No siempre sucede que todos los personajes están en un solo lugar al mismo tiempo y cuando eso ocurre es mejor prestar un poco más de atención. Tampoco es común que la barra sea libre y los tragos sean más fuertes que de costumbre. Si anexamos eso, muchas cosas pueden decirse, muchas otras tantas confesarse y a la mañana siguiente ya no hay arrepentimiento posible.
Las frases de borracho no se las lleva el viento.

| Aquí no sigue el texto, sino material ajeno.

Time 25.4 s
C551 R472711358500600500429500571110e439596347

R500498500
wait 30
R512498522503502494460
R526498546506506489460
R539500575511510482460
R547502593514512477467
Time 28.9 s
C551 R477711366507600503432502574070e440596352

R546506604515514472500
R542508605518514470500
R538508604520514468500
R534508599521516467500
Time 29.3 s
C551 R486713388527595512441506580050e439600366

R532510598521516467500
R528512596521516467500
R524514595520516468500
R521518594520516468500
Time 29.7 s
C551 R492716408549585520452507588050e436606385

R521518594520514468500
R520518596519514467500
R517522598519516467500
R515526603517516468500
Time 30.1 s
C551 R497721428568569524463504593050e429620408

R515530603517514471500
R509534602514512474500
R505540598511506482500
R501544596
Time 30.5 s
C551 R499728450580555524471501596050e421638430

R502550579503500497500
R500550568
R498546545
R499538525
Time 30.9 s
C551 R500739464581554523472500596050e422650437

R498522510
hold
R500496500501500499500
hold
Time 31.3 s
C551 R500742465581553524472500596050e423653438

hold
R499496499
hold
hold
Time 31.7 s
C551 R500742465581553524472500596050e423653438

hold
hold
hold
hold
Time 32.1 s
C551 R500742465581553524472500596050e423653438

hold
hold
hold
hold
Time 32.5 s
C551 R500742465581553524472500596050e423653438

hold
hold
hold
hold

         Jude y los límites

Cuando Jude me ve finge demencia, pues estoy flanqueado de Blandi, Sr. Controlador y Sr. Indeciso. Jude es uno de los nuestros, pero prefiere permanecer encubierto. Enseguida sé que algo va a pasar y espero que sea algo bueno.

Finalmente tengo la oportunidad de ver al novio. Era gordito y me pareció que especialmente esta noche era buena idea que viniese con él. Todo el jodido mundo está en Green Hill Zone HD y nosotros estamos allí también para celebrar ese momento.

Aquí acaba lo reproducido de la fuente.